'Tis the season...to not get stranded

It's that time of year when swarms of Cantabrians take to our rivers and lakes for fishing, swimming, four-wheel driving, camping, and exploring.

But the time of year we lovingly call the 'silly season' is also when some silly summer weather patterns can catch people off guard and leave them stranded because of rising river levels.

After a record-breaking wet winter, we're seeing particularly high groundwater and river flows, so no matter what you're doing near our rivers this season, be aware of weather forecasts and, if in doubt, stay out of rivers this summer.

Nor-west weather means no-go for rivers

The strong, hot, dry wind of Canterbury's infamous nor-westers usually means heavy rain in the upper reaches of our alpine rivers such as Waiau Uwha, Hurunui, Waimakariri, Rakaia, Rangitata, Waitaki (and Waitaki Lakes), and Ahuriri.

This kind of rain has a significant impact on what's happening in our local waterways, Environment Canterbury Flood Controller Nick Griffith said.

"The northwest conditions that generate rain in the alpine parts of these large catchments catch many people out — they cause hot and sunny weather on the plains coupled with rapidly rising river levels and the potential for these waterways to flood with very little warning," Nick said.

The wide riverbeds and braided nature of these rivers also mean that river users can be enjoying a dry area of the riverbed without realising that braided flow channels that were dry, or that they had forded easily when travelling to their spot on the river, have now risen behind them, preventing them from safely exiting the riverbed later in the day.

Regional parks ranger has seen it all

From vehicles getting stranded to being washed completely downstream, Regional Park Field Ranger Quentin Garlick has seen it all working along the Waimakariri River, the region's most heavily used river for recreation purposes.

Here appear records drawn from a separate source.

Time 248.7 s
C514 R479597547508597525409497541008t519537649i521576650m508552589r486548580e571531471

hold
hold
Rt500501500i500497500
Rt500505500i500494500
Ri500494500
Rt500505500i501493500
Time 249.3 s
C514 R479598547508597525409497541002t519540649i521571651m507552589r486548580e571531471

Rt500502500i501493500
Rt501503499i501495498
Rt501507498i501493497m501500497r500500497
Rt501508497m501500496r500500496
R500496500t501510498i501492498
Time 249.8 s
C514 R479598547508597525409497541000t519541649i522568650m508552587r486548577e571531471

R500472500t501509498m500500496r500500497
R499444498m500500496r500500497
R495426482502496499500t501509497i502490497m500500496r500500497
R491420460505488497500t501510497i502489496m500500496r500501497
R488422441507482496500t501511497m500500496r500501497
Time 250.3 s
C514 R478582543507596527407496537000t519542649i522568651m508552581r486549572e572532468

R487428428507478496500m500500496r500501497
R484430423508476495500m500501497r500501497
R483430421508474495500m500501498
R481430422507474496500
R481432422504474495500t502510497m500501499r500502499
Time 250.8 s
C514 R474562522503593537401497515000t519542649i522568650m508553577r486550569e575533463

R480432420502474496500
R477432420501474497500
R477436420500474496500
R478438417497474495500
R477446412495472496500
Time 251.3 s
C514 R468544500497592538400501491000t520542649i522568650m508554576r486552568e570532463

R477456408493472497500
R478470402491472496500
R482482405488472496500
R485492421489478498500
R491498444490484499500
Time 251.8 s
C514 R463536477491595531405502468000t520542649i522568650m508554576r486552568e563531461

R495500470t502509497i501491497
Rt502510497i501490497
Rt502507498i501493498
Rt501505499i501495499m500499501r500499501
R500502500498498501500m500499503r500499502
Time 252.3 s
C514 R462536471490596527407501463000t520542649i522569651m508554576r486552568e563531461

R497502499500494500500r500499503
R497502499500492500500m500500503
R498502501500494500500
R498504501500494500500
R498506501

He recalled one day when three different vehicles got stuck. "It can be a perfectly sunny day and there's no water at all coming down the river when it floods," Quentin said.

"It can happen so quickly. The problem is that people aren't checking weather conditions in the mountains before they rock down to the river!"

He urged people to check our river flow data and flood warnings on our social media and to be on the lookout for orange Environment Canterbury flood warning signs when they're spending time at the river over summer.

When the wind is dry, drive on by!

If there is a nor-west blowing or even a small amount of flooding, Quentin's advice is simple — stay away!

"Sometimes we get several groups of people going onto riverbeds in flood. That's a dangerous idea — if it's a fast flood, there's no way you could get everyone off the riverbed before it all turns to chaos," he said.

"Cars can be washed right off the riverbed and putting yourself in flood waters puts others at risk who might be around and try to help."